Modeling infiltration in hysteretic soils

Abstract

Existing vertical infiltration models either assume a constant infilatration rate at the soil surface and a unique set of soil-water functional relationships (hysteresis is neglected), or use empirical expressions which disregard physical laws. In this article a method for analyzing vertical infiltration in hysteretic soils subject to the random variations of point rainfall in watersheds and a procedure for solving the resulting stochastic partial differential equation is presented. The effect of the time random variability in point rainfall produces a water content process in the upper soil layer which can be modeled as a shot noise process.

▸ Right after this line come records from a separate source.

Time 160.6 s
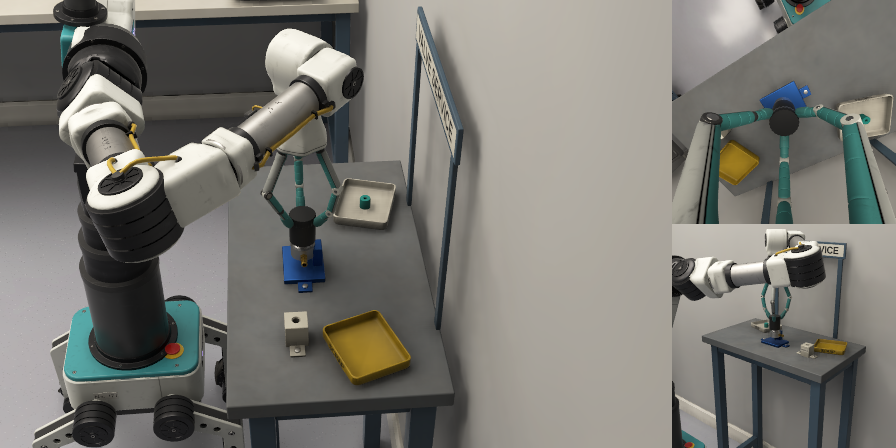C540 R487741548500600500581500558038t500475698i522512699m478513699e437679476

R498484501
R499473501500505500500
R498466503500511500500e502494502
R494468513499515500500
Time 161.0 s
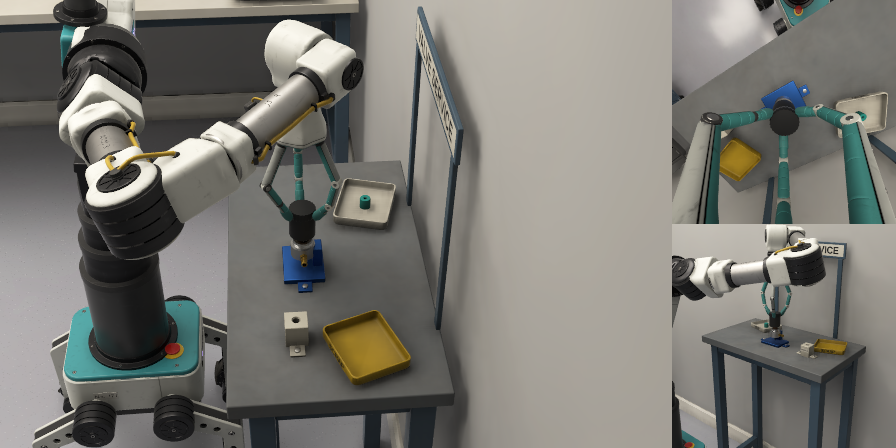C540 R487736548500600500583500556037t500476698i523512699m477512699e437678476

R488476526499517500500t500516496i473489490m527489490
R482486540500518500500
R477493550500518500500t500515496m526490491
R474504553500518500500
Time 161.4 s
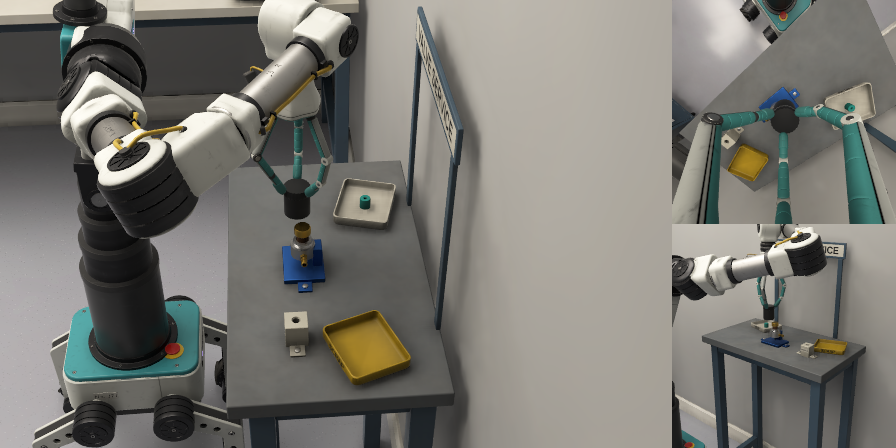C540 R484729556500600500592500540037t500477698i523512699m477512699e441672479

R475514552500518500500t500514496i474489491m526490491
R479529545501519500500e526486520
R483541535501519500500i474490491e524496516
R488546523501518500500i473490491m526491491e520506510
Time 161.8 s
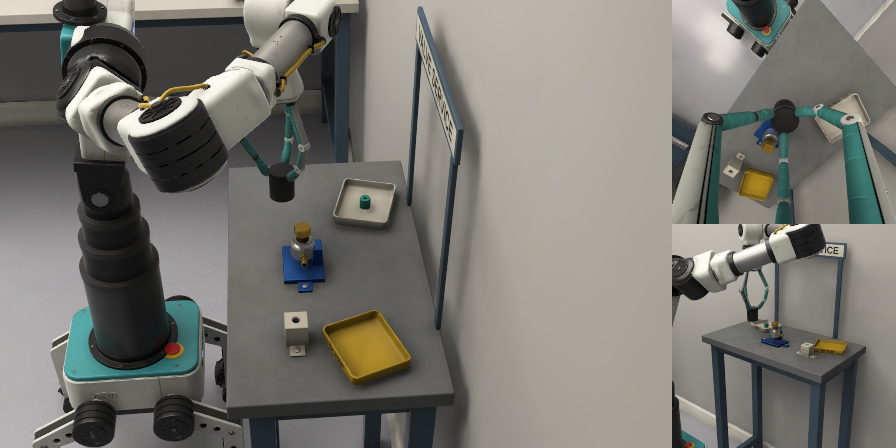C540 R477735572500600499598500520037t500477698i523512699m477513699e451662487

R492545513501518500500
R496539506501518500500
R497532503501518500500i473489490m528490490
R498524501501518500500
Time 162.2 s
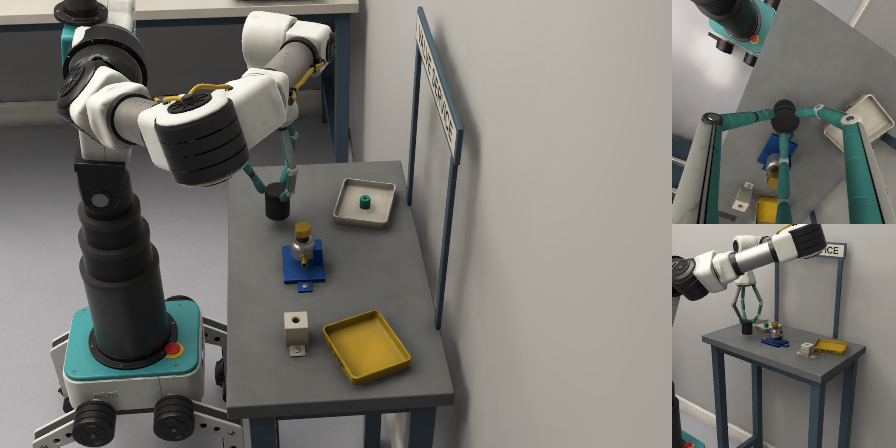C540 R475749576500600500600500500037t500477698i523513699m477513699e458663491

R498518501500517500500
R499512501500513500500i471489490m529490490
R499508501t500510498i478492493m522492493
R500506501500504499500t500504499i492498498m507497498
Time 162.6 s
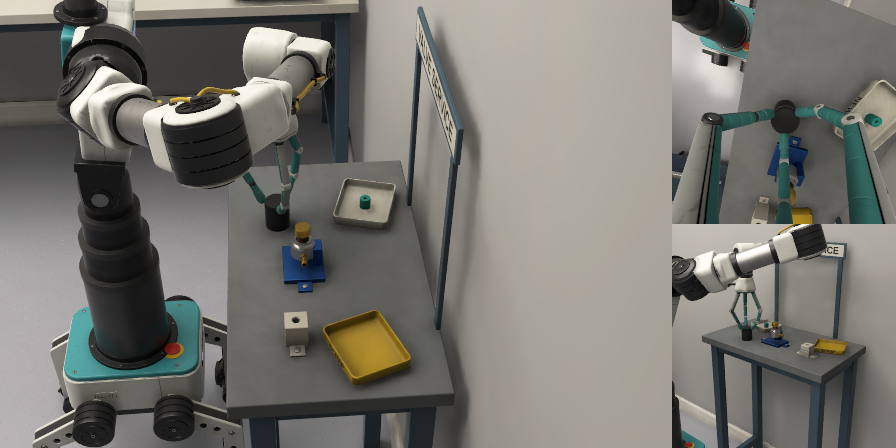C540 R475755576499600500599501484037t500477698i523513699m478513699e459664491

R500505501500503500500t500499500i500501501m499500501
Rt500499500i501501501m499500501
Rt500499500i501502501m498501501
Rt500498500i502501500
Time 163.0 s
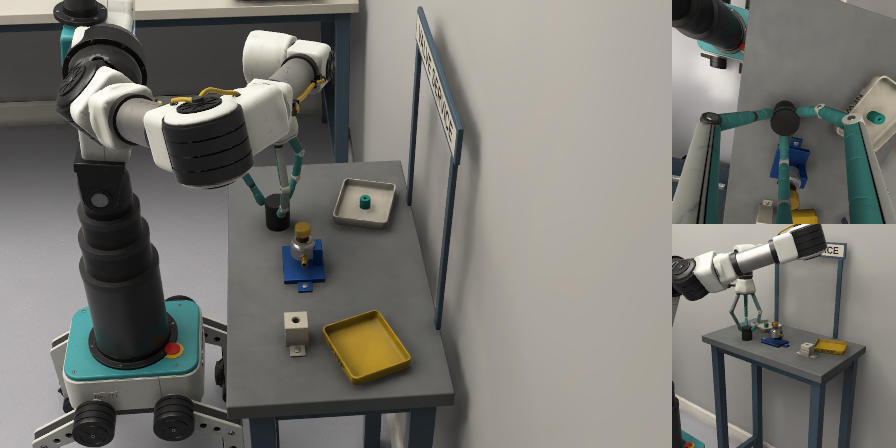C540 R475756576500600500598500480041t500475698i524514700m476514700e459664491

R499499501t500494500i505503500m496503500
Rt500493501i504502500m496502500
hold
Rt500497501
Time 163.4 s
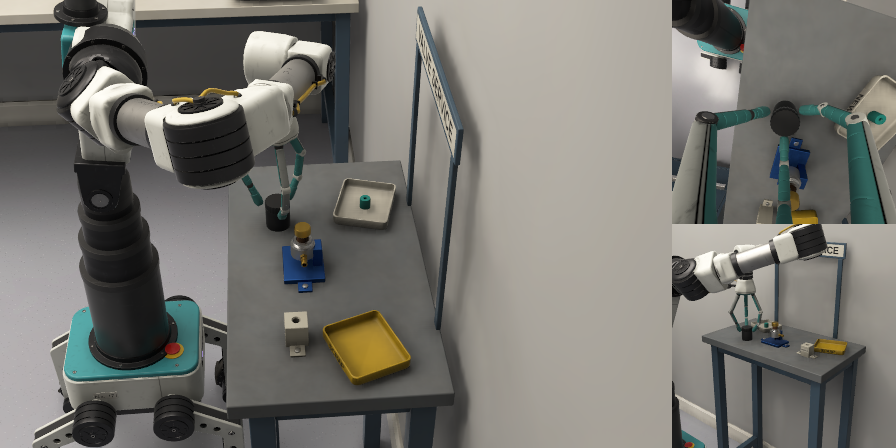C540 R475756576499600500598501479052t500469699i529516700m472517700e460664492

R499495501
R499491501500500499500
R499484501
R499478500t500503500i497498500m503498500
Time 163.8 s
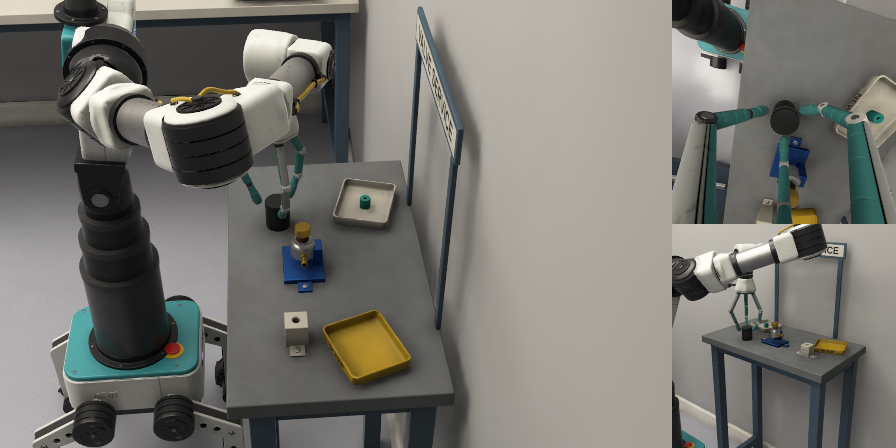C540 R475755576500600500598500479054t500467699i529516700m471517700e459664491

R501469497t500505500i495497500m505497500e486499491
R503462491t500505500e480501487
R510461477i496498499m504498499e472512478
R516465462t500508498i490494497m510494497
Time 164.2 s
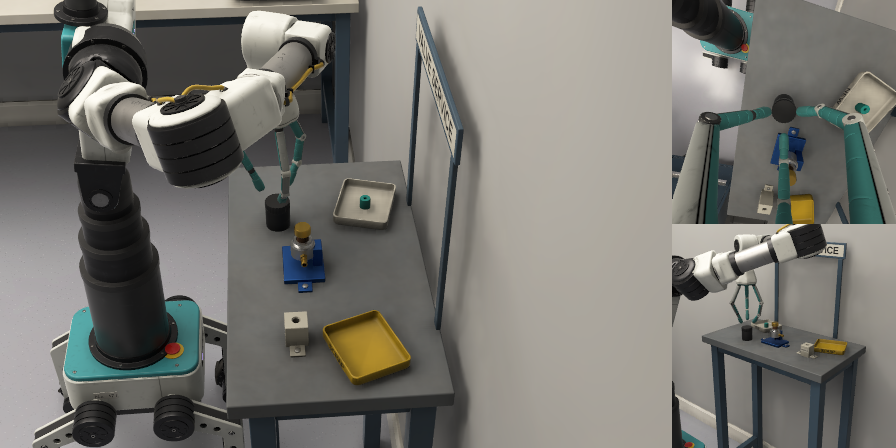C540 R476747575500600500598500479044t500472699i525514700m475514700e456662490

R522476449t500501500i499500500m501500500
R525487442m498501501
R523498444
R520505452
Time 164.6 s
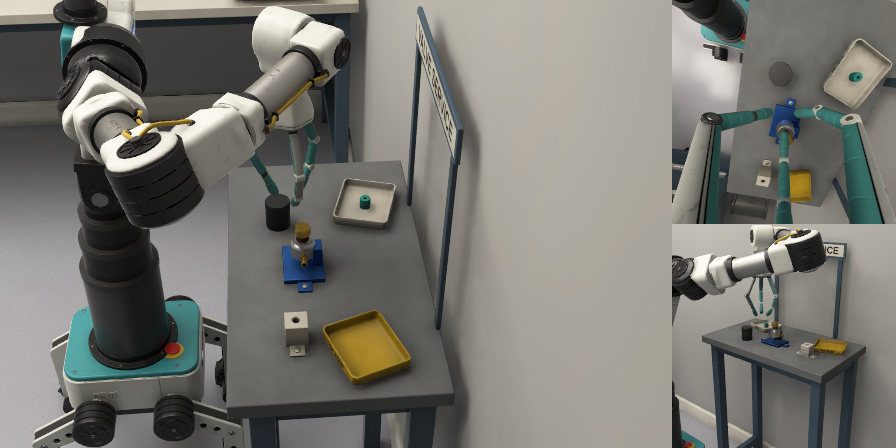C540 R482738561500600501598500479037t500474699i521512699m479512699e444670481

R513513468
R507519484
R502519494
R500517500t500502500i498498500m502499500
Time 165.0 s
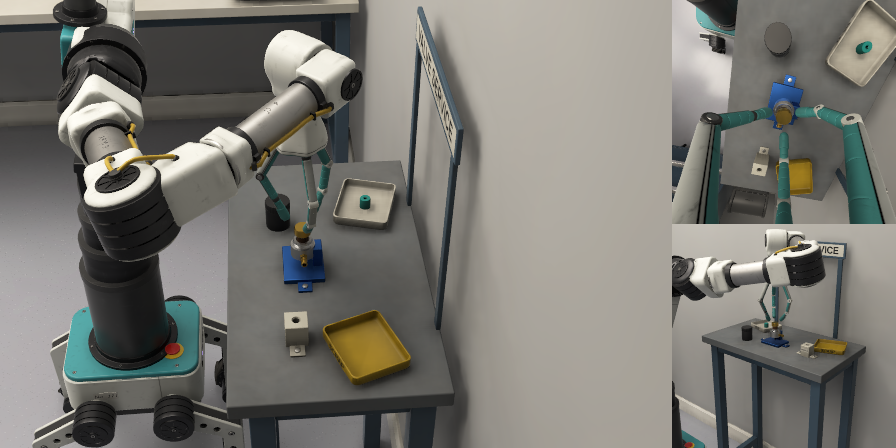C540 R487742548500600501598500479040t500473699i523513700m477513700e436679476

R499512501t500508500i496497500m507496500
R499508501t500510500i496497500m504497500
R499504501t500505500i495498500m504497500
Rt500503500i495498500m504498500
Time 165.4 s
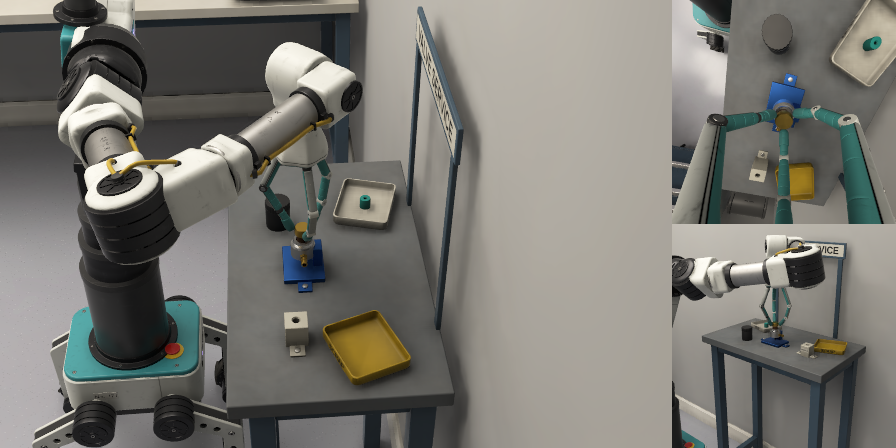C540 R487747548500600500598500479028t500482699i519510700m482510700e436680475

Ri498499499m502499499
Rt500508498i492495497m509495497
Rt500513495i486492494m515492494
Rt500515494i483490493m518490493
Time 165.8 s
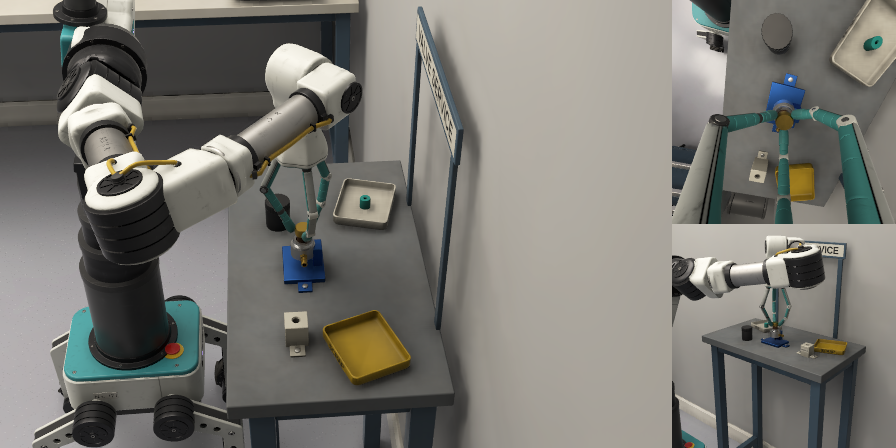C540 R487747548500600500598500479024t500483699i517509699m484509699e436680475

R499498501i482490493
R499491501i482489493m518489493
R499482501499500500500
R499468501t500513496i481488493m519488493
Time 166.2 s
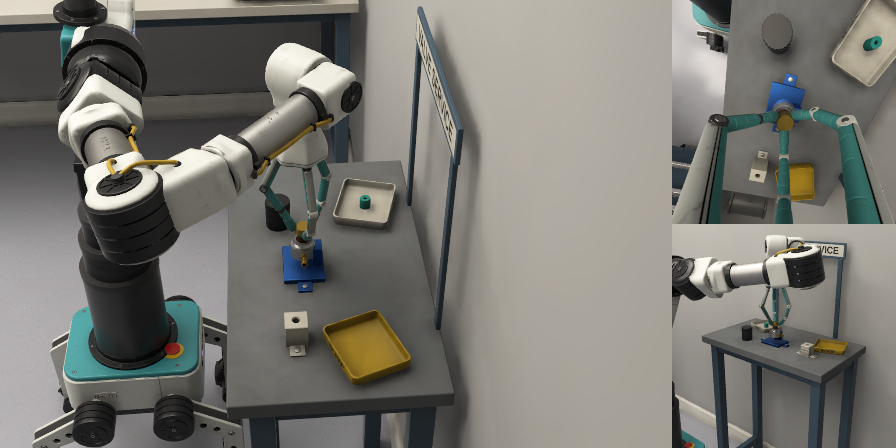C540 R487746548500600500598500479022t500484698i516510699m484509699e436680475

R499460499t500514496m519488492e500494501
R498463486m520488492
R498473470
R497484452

The hysteretic loops resulting from the natural wetting and drying cycles generate a correlated random soil-water diffusivity process, D. The modeling problem reduces to the solution of the infiltration equation subject to a shot noise boundary condition and a colored noise soil-water diffusivity. A new semi-group solution of this evolution equation is obtained and expressions for sample functions, the mean and the variance of the water content in space and time are derived. A computational procedure for each of the components of the stochastic solution is presented, and suggestions for the reduction of the predicted variance are given. It is hoped that the present methodology will provide the modeler with a better tool to model infiltration in natural soils subject to the uncertainties associated with the rainfall regime and the hysteresis in the soil, and to encourage the use of physically based models for infiltration rather than empirical equations.